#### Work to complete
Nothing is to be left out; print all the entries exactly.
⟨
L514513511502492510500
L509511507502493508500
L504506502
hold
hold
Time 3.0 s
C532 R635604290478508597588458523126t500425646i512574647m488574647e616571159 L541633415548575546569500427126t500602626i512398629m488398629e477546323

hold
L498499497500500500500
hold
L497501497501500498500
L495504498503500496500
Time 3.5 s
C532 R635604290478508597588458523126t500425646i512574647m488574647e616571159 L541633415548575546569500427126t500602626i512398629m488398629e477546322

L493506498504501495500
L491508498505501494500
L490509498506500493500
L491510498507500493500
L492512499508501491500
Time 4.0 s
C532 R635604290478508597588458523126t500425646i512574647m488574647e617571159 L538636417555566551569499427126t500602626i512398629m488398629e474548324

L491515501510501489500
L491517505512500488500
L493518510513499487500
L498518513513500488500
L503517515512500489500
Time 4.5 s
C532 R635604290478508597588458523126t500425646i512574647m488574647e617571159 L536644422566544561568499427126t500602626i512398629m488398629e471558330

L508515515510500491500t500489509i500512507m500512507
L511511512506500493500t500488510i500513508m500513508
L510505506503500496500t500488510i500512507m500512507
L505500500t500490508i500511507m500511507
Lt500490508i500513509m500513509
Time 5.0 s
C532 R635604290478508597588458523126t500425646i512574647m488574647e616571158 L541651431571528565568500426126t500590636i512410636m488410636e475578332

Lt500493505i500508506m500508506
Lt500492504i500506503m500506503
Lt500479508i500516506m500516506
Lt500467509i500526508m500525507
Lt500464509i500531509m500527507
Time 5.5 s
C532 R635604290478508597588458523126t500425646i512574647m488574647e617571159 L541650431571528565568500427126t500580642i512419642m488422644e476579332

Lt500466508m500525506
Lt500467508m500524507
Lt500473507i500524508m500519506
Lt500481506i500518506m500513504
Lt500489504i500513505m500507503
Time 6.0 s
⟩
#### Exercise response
L514513511502492510500
L509511507502493508500
L504506502
hold
hold
Time 3.0 s
C532 R635604290478508597588458523126t500425646i512574647m488574647e616571159 L541633415548575546569500427126t500602626i512398629m488398629e477546323

hold
L498499497500500500500
hold
L497501497501500498500
L495504498503500496500
Time 3.5 s
C532 R635604290478508597588458523126t500425646i512574647m488574647e616571159 L541633415548575546569500427126t500602626i512398629m488398629e477546322

L493506498504501495500
L491508498505501494500
L490509498506500493500
L491510498507500493500
L492512499508501491500
Time 4.0 s
C532 R635604290478508597588458523126t500425646i512574647m488574647e617571159 L538636417555566551569499427126t500602626i512398629m488398629e474548324

L491515501510501489500
L491517505512500488500
L493518510513499487500
L498518513513500488500
L503517515512500489500
Time 4.5 s
C532 R635604290478508597588458523126t500425646i512574647m488574647e617571159 L536644422566544561568499427126t500602626i512398629m488398629e471558330

L508515515510500491500t500489509i500512507m500512507
L511511512506500493500t500488510i500513508m500513508
L510505506503500496500t500488510i500512507m500512507
L505500500t500490508i500511507m500511507
Lt500490508i500513509m500513509
Time 5.0 s
C532 R635604290478508597588458523126t500425646i512574647m488574647e616571158 L541651431571528565568500426126t500590636i512410636m488410636e475578332

Lt500493505i500508506m500508506
Lt500492504i500506503m500506503
Lt500479508i500516506m500516506
Lt500467509i500526508m500525507
Lt500464509i500531509m500527507
Time 5.5 s
C532 R635604290478508597588458523126t500425646i512574647m488574647e617571159 L541650431571528565568500427126t500580642i512419642m488422644e476579332

Lt500466508m500525506
Lt500467508m500524507
Lt500473507i500524508m500519506
Lt500481506i500518506m500513504
Lt500489504i500513505m500507503
Time 6.0 s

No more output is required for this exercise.